On you of the younger generation falls the immediate responsibility. On the one hand, you have the right to allow the drifting to consolidation and centralization of government to continue. If you do this you do so with your eyes open to the fact that it is a new experiment, that it may succeed, but that no stages of the world’s history give examples where it has succeeded. Every previous great concentration of power has been followed by some form of great disaster. During the time of centralization all seemed happy and prosperous. The mass of citizens have had food, have had clothes, have had occupation and have had abundant pleasures. It is unnecessary for me to cite the examples of the height of glory of Greece, of Rome and of the 16th century.
Has our civilization the greater knowledge and the greater moral force which will enable it to stop in time? Why should we assume that? After all, the other course which goes to the fundamentals of the life of the individual and the average citizen is the haven of refuge to which civilization has always returned after it has been on a prolonged spree.
In other words, it is time for us to take stock – to ask ourselves whether we should not now as individuals turn our steps towards that simplified goal. Perhaps in so doing we can be of greater service to our country than if we were, with our eyes open, to throw ourselves into the purpose of becoming captains of industry or mere consolidators of consolidations. It may account in our lives for less advertising in the public press; it may account for smaller bank accounts; and at the same time it may account for a vast deal more of happiness in our lives.
If the field of education is our guide, I am right in believing that the pendulum has swung and that the swing will carry with it in the days to come a return on the part of the American citizens to some of the wholly sound and wholly proved fundamentals of government.
The mere passing of more laws will not cure a crime wave.
The mere calling of Congress will not enrich the farmer.
The mere re-organizing the State government will not materially reduce your taxes.
Crime begins—and will stop in the home, in the attitudes of the citizens of the local community.
The farmer will succeed or fail in spite of debentures.
Your taxes to the extent of 90% will continue to be expanded by your town and county political officers.

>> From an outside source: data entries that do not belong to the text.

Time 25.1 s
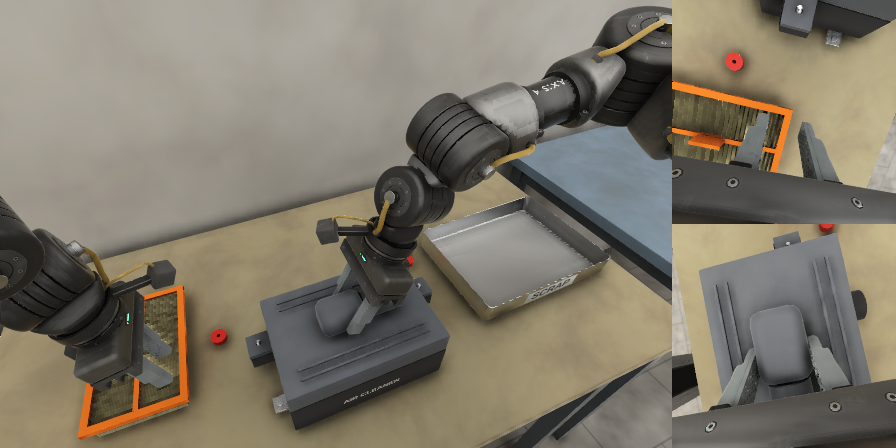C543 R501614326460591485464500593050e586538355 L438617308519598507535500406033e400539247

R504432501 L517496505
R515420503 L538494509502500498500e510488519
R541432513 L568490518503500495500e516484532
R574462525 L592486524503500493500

Charity is by no means the only virtue which begins at home. The saving of American ideals rests still in the home.
You are the home-builders of tomorrow. You shall say whether you will follow the eternal verities taught by God and proved by centuries, or whether you will follow the easy road in pursuit of an unknown God.
I do not fear the choice. We stand, I believe, at the threshold of a better day, a happier day, a clearer day for civilization and America. I have faith in the men and women who are taking up the torch.
“In your own hearts, in your own heads, the aim—and the saving—lie.”